Friday, April 20, 2018

Korean Threat About to End

North Korea has dropped its demand that USA troops be removed from South Korea as a condition for giving up its nuclear weapons, South Korea's President said on Thursday (April 19) in presenting the idea to the United States.
Third, the coming potential summit meeting between President Donald Trump and North Korean leader Kim Jong-un will not mark the end of diplomacy, but rather the beginning.
When North Korea dominates US news cycles, the headlines are ominous - a new nuclear weapons test, or a ballistic missile flying into space. "(North Korea) is only asking for an end to a hostile policy toward North Korea and for a security guarantee".
"We will be looking at this, in this preparatory committee meeting, to continue to put pressure on North Korea to fulfill its obligations".
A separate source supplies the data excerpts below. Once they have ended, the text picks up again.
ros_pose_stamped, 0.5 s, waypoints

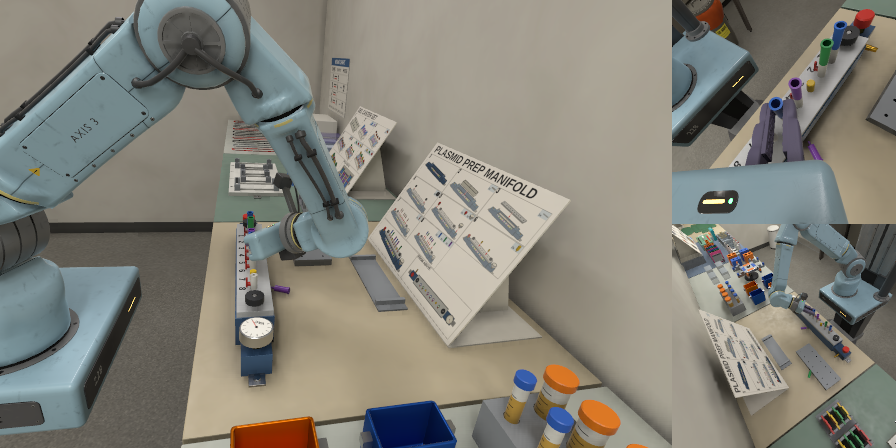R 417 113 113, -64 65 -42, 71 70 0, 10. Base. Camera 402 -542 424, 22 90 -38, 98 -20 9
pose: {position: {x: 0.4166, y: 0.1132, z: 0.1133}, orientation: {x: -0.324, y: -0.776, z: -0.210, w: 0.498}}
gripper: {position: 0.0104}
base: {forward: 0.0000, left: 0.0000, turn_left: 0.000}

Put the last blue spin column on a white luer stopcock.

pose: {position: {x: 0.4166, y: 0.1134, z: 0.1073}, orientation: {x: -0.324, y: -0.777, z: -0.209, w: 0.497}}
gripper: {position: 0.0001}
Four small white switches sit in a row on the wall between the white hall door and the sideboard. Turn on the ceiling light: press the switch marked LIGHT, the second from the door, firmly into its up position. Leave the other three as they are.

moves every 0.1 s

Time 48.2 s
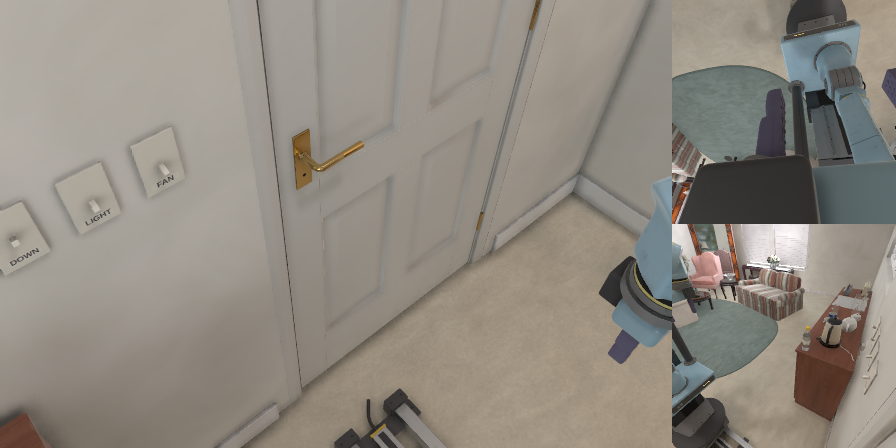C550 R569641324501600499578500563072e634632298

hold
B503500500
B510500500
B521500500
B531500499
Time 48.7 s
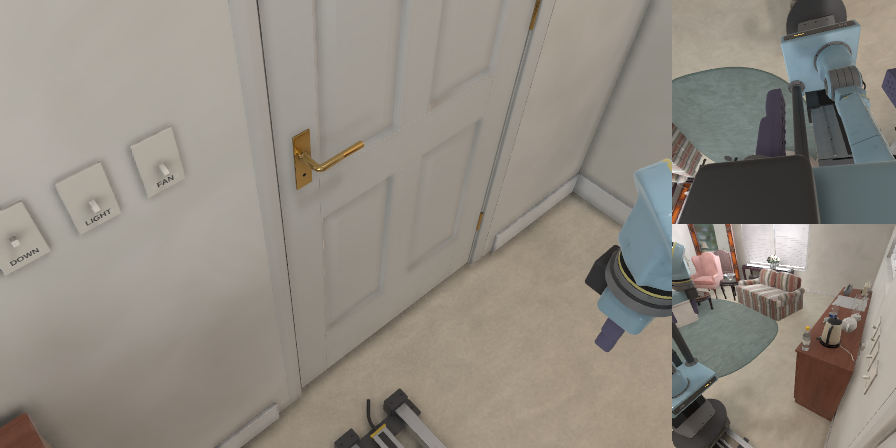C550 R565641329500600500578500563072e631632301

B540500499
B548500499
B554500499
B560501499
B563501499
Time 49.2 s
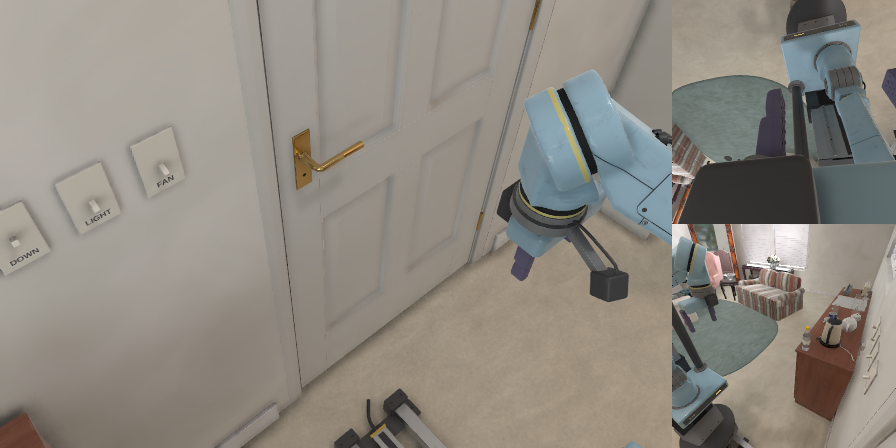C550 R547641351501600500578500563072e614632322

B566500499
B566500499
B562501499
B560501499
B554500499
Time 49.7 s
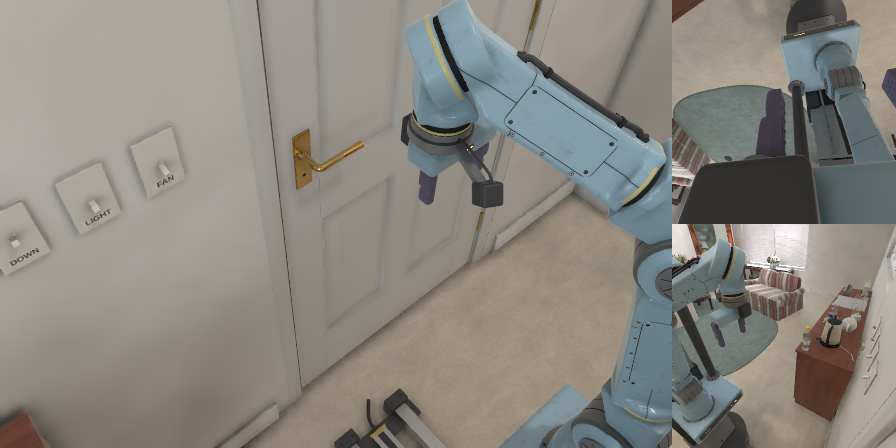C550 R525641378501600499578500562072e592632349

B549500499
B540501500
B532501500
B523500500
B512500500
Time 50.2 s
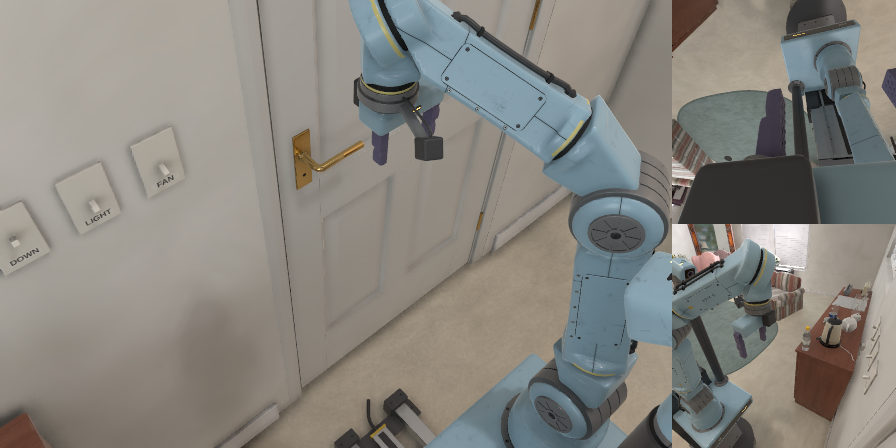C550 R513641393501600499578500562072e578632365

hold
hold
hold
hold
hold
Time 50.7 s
But North Korea's willingness to give up its nuclear ambitions without forcing the condition of the American troops' withdrawal makes the rapprochement look all the easier.
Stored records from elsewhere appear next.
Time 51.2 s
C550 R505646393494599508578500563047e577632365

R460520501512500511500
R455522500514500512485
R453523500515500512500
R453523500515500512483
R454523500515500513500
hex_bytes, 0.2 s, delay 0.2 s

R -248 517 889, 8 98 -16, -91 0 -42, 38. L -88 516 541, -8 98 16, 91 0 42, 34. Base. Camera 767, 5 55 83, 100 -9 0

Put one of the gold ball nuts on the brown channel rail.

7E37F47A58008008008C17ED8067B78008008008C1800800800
The pair plan to meet April 27 on the South Korean side of Panmunjom, a diplomatic outpost inside the heavily fortified border separating the two countries.
Trump also promised to raise the issue of Japanese citizens held captive in North Korea - a key issue for Japanese Prime Minister Shinzo Abe.
Trump has confirmed the visit and he also said that the meeting between Pompeo and Kim Jong-un went off "very well". While the Peace House in Panmunjom, a border village in the demilitarised zone on the Korean Peninsula, is one possibility, the optics of the U.S. president travelling there may not be embraced by the United States. They would rejoice at the humiliation of their president, even though if Trump can pull off this audacious piece of summitry and persuade Kim to ditch his nuclear arsenal, the United States and the rest of the world would be considerably safer.
While North Korea was ramping up its nuclear program, Kazakhstan's President Nursultan Nazarbayev renounced nuclear defense capabilities and closed down the Semipalatinsk nuclear test site, better known as "The Polygon", after the collapse of the USSR in 1991.
Moon's diplomatic drive picked up pace amid increasing talk in Washington about "bloody nose" military strikes on North Korea - strikes that would be potentially devastating for South Korea.
(Xi) doesn't want to see a North Korea, or any Korea that has nuclear weapons either. A world relieved of its deep concern at the threat posed by an unpredictable nuclear-armed North Korea will be fully behind the United States president as he moves to address the challenge posed by Tehran's drive to become a nuclear power.
Moreover, if the summit comes to fruition it would be the first such meeting between a sitting United States President and a North Korean leader.
Robert Wood, the top US envoy to the United Nations -hosted Conference on Disarmament, said the USA believes the ongoing pressure campaign "has had an important impact in the North's decision to return to the table". Political pundits are warning that Trump, who is not well-versed in issues concerning the Korean Peninsula, could make rash, ill-advised decisions or abruptly switch from dialogue to confrontation.
While the two Koreas are technically still at war, there has been an easing of tensions over the past several months, especially since the Olympic Winter Games held in PyeongChang in the south in February.
".for many years they have been talking to North Korea and nothing has happened". "And it is not making demands that the US can not accept, such as the withdrawal of the USA forces in Korea", he said, according to the JoongAng Ilbo, one of South Korea's biggest papers and one that had a representative at the lunch.
Now, let's say the Trump-Kim summit does materialize as planned.
The location for that summit has not yet been disclosed, and may not have been agreed on yet.